主神は、早めに天界の事を片付けてユラを守らなければと思う。このままでは、竜神として暴走状態を起こすだろう。そうなれば、もう………誰にも止められない。世界は、消滅されるだろう。
「はい、主神様………おやすみなさい。」
ユラは、眠そうに小さくあくびをして横になる。
「おう、おやすみ。」
ユラが、再び深い眠りについたのを見て、主神はため息をつく。そして、決意の眼差しでユラを見た。
「ごめんな………。」
そう言うと、ユラの神力を封じて神眼の力を増やしユラに大きなダメージを与えた。ユラは、激痛に思わず声にならない悲鳴をあげる。そして、抵抗は出来なかった。ユラは、ぐったりとして闇に意識が呑み込まれた。ユラは、悲しみに涙をこぼした。
「何で、ユラにダメージを!?」
「今のユラは、強すぎる。これでは、あいつらの執着を酷くさせるだけだ。
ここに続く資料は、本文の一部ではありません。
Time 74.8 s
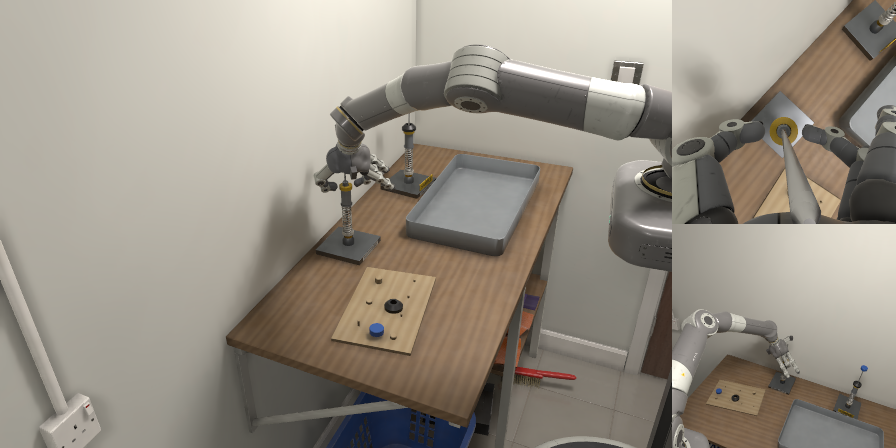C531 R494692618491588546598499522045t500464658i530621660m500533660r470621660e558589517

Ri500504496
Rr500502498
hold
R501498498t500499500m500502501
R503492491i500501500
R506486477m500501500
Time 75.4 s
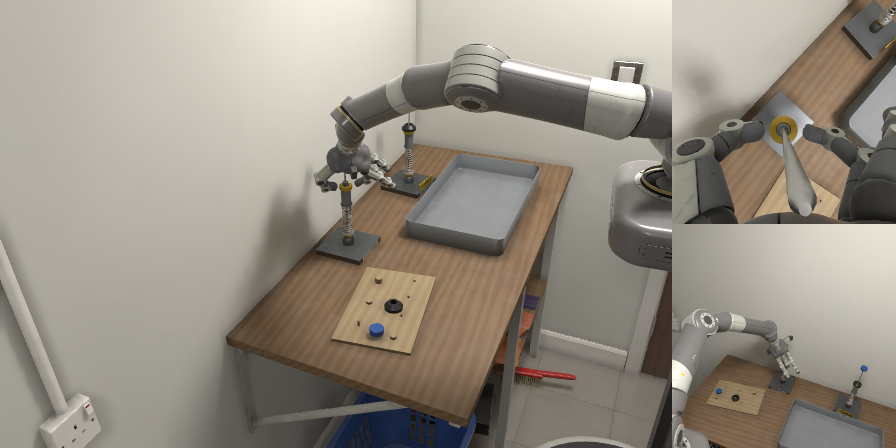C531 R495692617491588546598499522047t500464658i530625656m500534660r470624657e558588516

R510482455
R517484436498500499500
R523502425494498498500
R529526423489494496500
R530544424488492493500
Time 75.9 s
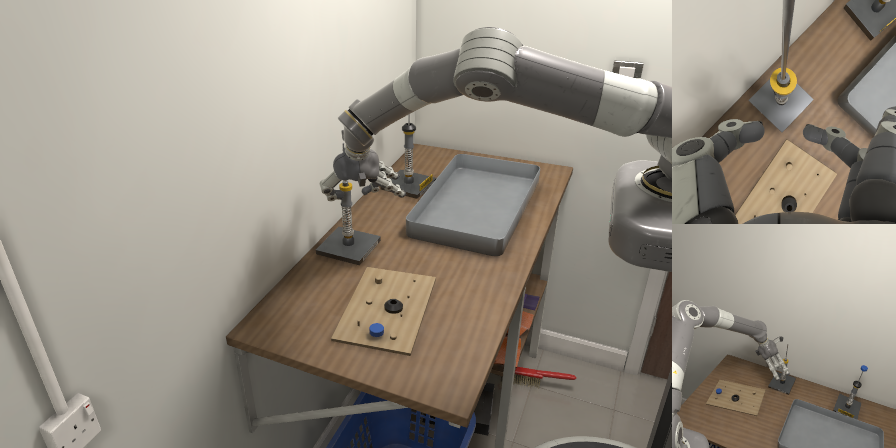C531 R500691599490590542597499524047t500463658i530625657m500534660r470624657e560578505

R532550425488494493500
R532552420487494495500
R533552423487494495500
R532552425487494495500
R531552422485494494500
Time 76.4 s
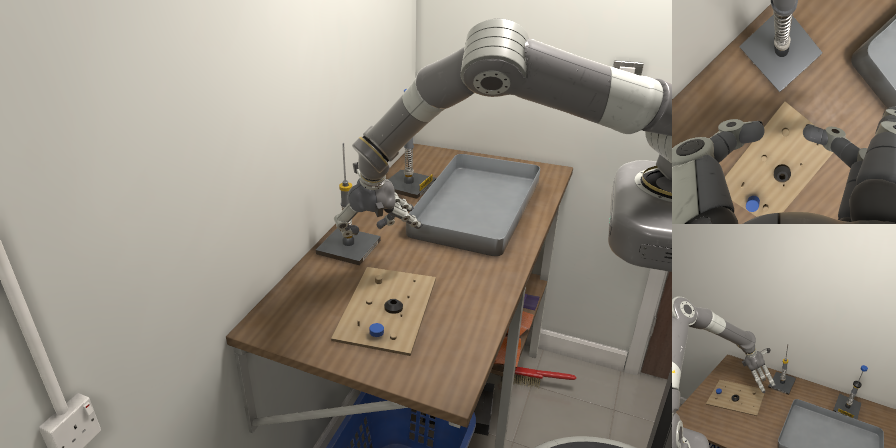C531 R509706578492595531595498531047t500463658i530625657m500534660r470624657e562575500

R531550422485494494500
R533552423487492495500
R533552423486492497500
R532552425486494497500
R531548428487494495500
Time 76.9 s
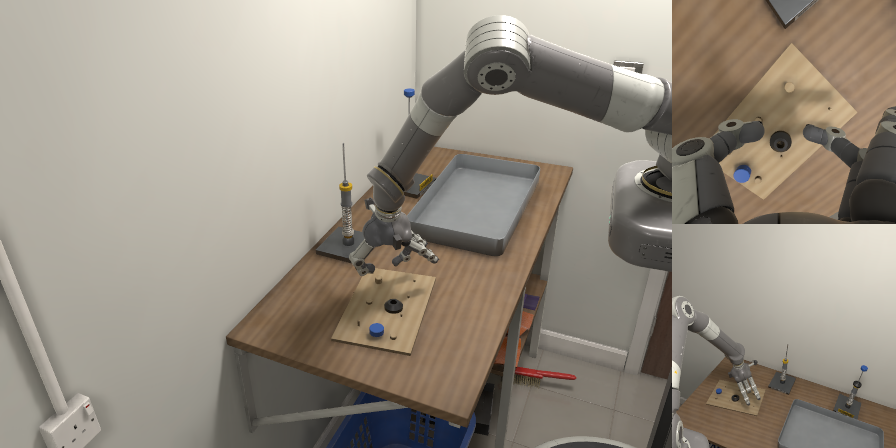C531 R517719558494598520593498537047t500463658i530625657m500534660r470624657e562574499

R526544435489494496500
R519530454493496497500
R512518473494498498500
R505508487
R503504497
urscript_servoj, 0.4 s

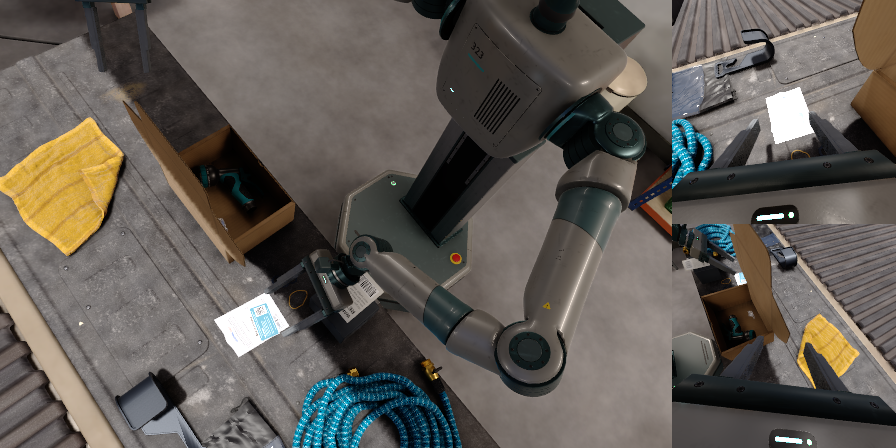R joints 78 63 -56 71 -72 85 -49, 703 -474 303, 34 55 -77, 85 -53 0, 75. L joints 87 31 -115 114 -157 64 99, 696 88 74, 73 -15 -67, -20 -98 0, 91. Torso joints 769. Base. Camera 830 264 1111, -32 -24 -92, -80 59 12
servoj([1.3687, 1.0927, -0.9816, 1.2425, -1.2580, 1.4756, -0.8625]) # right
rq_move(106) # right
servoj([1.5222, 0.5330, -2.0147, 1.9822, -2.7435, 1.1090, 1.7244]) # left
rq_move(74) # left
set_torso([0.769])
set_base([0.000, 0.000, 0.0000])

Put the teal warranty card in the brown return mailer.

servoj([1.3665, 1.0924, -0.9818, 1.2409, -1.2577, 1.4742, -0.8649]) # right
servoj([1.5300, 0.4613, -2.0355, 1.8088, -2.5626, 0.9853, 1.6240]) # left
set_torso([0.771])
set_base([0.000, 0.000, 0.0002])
俺だって、出来る事なら傷つけたくないよ。だって、我が子だぜ?」
主神は、辛そうな表情で拳を握る。
「……ユラは、大丈夫なんですか?」
「見れば、分かるだろ?重傷だし、暫くは医者としても冒険者としても使い物にはならない。」
主神は、掠れた声で苦しげに答える。
「ユラは、回復しますか?」
「一段落すれば、治しに行くさ。同時に、俺はユラと縁を切る予定だ。だから、帝国の件は任せた。」
カリオスは、静かに頷いてユラを見つめたるのだった。主神は、無言でその場を去った。